Do I like my old work? God, no. I hate it. I want to rewrite it but honestly, it's so bad I can't be bothered. I don't have the time at the moment, maybe some day. Or maybe I'll leave it as crappy as it is so that I can see how far my writing has come since then.
As a reader, I can tell the difference between some of my favorite authors' older and newer stuff. I think for the most part, it's not always better, but it is different. But their 'voice' hasn't changed. I hope that makes sense.
Ref: But their 'voice' hasn't changed. I hope that makes sense.
That does make sense. And I think when it comes right down to it, it's their voice that brings me back. Good observation.
Ref: ...where I can improve, not what I've done right.
I don't mind if my CPs point out what I did well because it helps me to understand my storytelling as a whole. But I love it when they point out the things I missed or was too 'lazy' to elaborate further. This helps me immensely.

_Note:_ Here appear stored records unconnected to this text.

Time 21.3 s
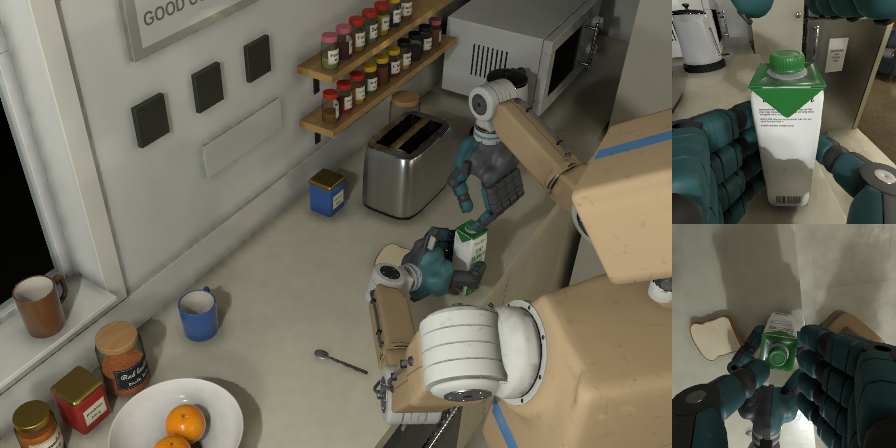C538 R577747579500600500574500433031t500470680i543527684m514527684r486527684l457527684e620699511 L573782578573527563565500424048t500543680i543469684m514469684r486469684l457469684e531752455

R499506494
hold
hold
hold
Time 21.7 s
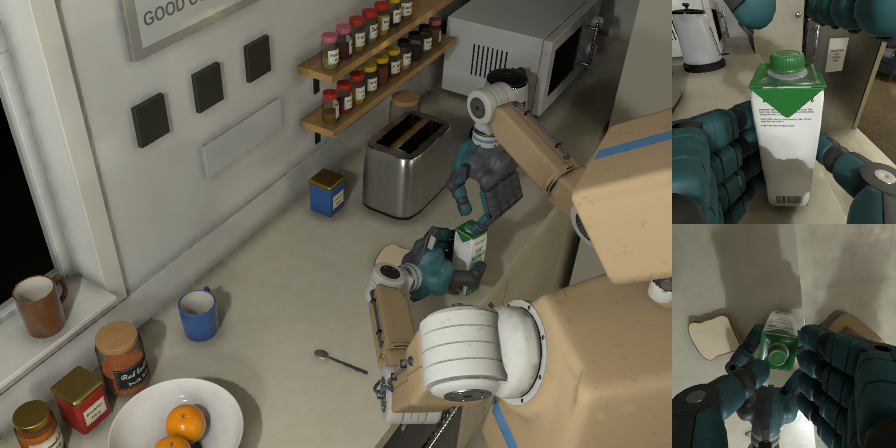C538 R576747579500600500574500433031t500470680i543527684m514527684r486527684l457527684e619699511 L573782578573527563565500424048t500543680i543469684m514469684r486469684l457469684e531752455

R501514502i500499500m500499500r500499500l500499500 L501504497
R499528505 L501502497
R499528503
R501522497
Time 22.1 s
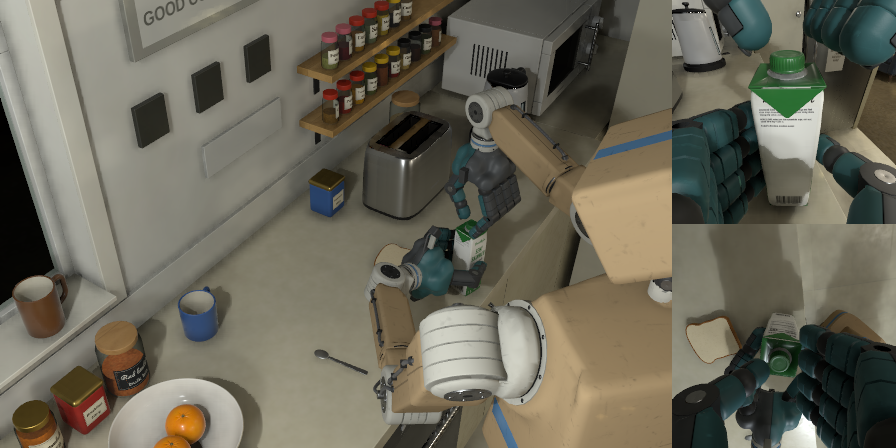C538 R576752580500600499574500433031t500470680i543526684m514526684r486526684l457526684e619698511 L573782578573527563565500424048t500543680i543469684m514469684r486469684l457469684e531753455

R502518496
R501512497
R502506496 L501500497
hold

(Sometimes, when I do have time to read some Twitter #FridayFlash, I will take extra time for critique. And I suspect some people hate me for this, but I am really trying to be honest, because otherwise we don't get better. And I really like it if people leave honest critique for my stories, because I don't polish or only put out the best I can - I put out almost whatever I write on my blog. Sometimes I scroll back to when I started posting my stories online (only a few months back), and I won't recognize the stories and read them and see the flaws. Which helps me learn and improve myself.

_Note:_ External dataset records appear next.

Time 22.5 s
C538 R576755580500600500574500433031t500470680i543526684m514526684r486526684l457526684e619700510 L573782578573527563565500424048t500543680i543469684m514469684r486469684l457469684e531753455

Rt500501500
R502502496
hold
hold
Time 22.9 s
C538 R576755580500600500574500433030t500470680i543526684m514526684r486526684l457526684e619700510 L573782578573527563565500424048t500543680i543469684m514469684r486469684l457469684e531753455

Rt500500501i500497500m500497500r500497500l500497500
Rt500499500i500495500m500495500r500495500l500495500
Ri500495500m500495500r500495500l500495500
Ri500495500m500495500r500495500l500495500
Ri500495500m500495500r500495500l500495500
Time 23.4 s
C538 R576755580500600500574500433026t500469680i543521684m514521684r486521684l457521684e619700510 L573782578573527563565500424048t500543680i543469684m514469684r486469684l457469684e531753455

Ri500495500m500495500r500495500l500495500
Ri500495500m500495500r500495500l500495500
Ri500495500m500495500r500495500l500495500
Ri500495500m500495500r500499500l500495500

I assumed the whole idea to groups like that, was to learn and grow, but when you see them making the same mistakes over and over, you really begin to wonder if they're even taking your suggestions into consideration.
My work has improved considerably since I started getting serious. Would I re-work some of my old stuff? I've tried and I just can't get the tone right, so I leave them alone. Like your other posted said, they're done, and I always believe if a story knows how it's suppose to sound, and I, just the vessel to write them out.

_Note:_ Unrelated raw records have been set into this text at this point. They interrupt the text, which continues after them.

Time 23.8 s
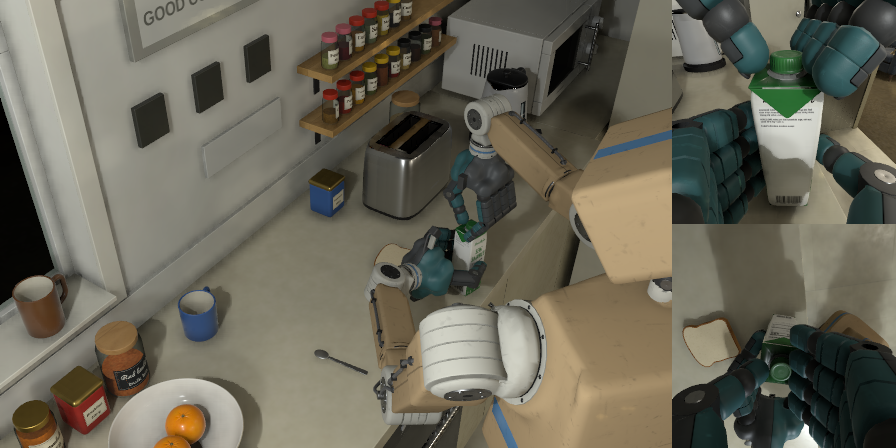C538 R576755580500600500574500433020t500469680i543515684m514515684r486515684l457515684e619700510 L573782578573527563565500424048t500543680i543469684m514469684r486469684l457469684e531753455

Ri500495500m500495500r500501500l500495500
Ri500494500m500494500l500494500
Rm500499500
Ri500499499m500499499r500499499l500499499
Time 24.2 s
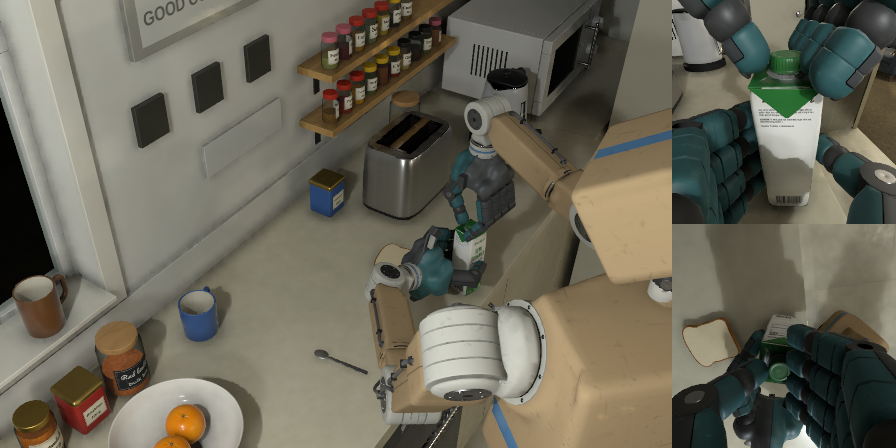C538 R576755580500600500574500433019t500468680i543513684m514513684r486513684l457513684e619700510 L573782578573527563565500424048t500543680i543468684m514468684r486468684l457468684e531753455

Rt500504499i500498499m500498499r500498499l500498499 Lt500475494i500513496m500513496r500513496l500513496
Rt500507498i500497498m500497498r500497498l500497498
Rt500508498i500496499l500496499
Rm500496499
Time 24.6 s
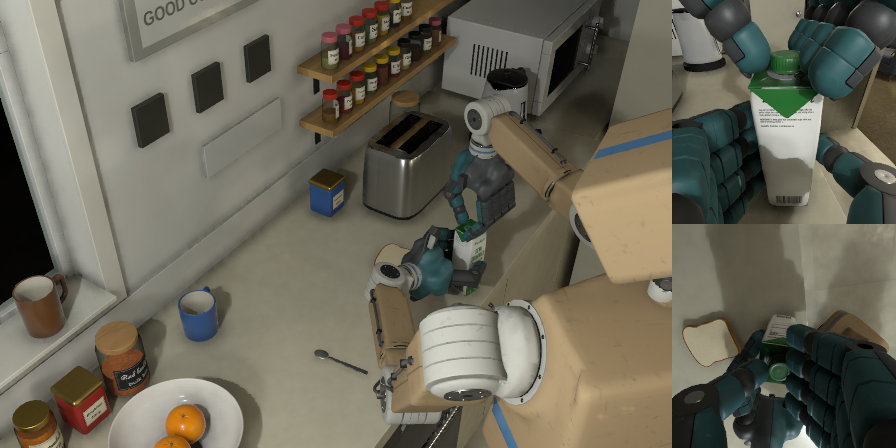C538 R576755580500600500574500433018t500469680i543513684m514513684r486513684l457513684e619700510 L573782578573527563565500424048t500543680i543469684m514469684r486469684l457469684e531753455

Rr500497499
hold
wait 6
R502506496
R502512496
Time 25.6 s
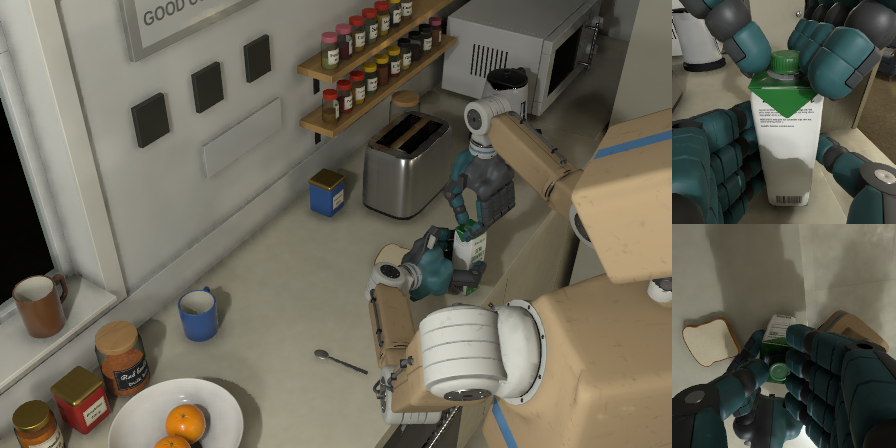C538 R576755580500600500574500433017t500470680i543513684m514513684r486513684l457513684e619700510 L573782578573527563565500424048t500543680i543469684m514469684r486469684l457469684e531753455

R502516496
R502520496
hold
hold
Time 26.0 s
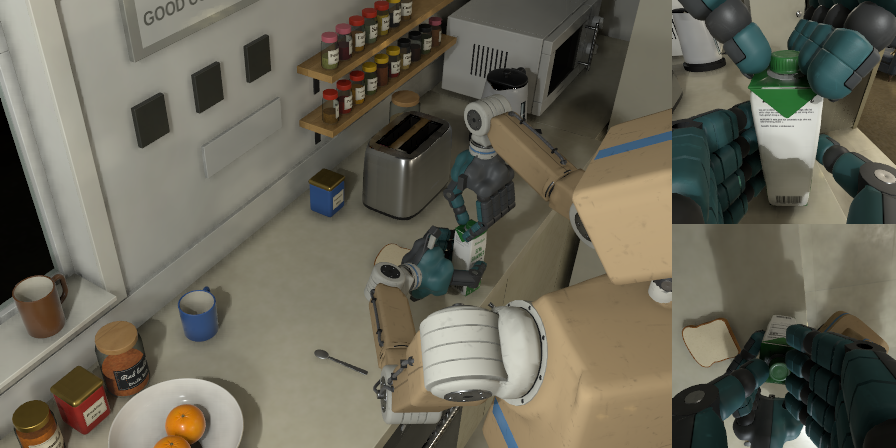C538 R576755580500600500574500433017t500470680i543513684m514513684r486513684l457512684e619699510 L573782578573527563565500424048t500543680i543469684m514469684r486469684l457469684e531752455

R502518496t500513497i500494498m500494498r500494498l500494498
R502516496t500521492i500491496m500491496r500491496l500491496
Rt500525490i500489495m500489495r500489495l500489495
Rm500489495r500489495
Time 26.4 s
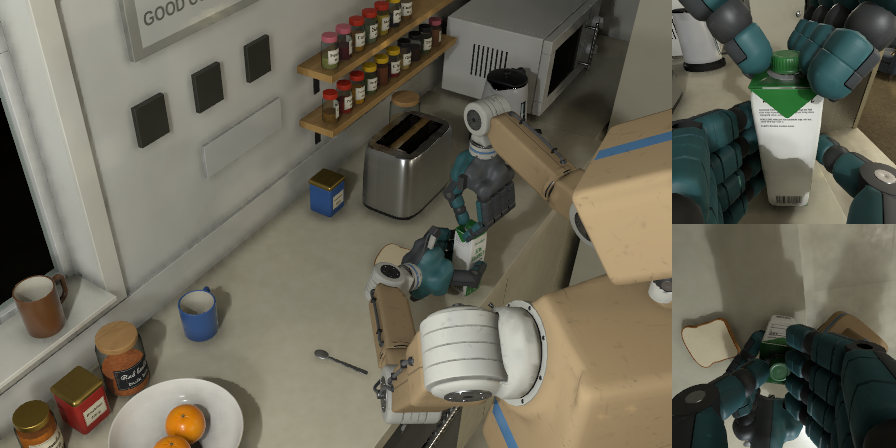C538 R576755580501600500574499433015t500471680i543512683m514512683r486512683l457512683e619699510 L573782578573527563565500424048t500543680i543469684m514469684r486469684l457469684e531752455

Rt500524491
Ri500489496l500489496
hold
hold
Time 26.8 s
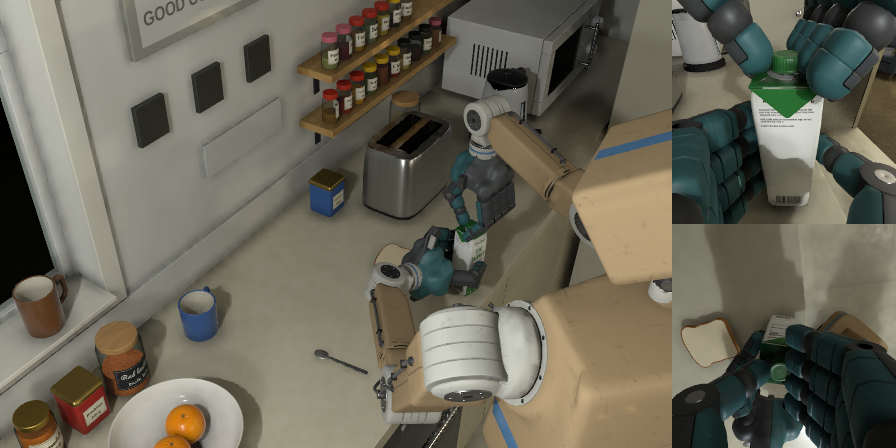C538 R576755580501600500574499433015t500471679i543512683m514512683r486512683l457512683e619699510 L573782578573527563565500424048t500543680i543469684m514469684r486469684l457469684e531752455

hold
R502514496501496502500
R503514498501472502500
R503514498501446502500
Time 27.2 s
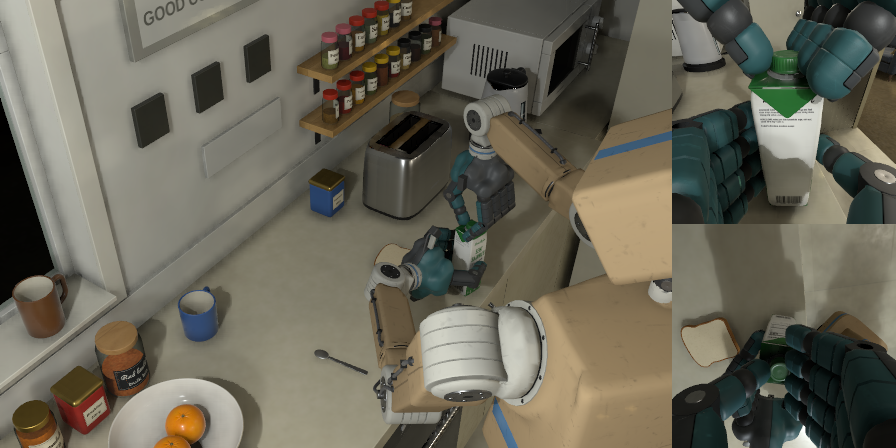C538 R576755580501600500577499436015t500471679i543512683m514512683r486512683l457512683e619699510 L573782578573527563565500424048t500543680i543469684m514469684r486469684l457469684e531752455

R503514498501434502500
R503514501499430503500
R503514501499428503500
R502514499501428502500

For me, it's usually about 2-3 months. That's how long it takes me to let it sink in and analyze it.
I feel very comfortable with my CPs because I feel they truly care about helping me improve. It takes a great deal of trust in a good crit relationship. It's just like a marriage.
Helen
Straight From Hel
Dear heavens... I'm embarrassed I ever showed it to anyone.
I love a crit group that balances some praise with valid crits. I think you need to have a little bit of "hey, I liked that part" along with the "but that part really stinks because of XXX."
I keep it all though, even the horrid literary stuff I wrote at university.
I think everyone should have one cheerleader. No more t... no less.
Ref: crap stew
Mine has a lot of spices too. LOL.
The trick is to know that the cheerleader is cheering, not critting.
Ref: LKH
You're the third person who's said that to me in less than two weeks.
hmm...I wonder what happened with her.
Fanfic? If it's mostly for pleasure (as opposed to improving one's writing skills), all cheerleaders is fine.
Short stories for a small local magazine? More critic needed. Manuscripts to be sent to Writers' House or Jean Naggar? Lots of critic.
I'm definitely rewriting a couple of my older manuscripts. Doesn't mean I don't love them, doesn't mean I didn't put my heart into them. Just means that skills should not be static.
Right you are. I get silly with glee when my skill level takes another forward step.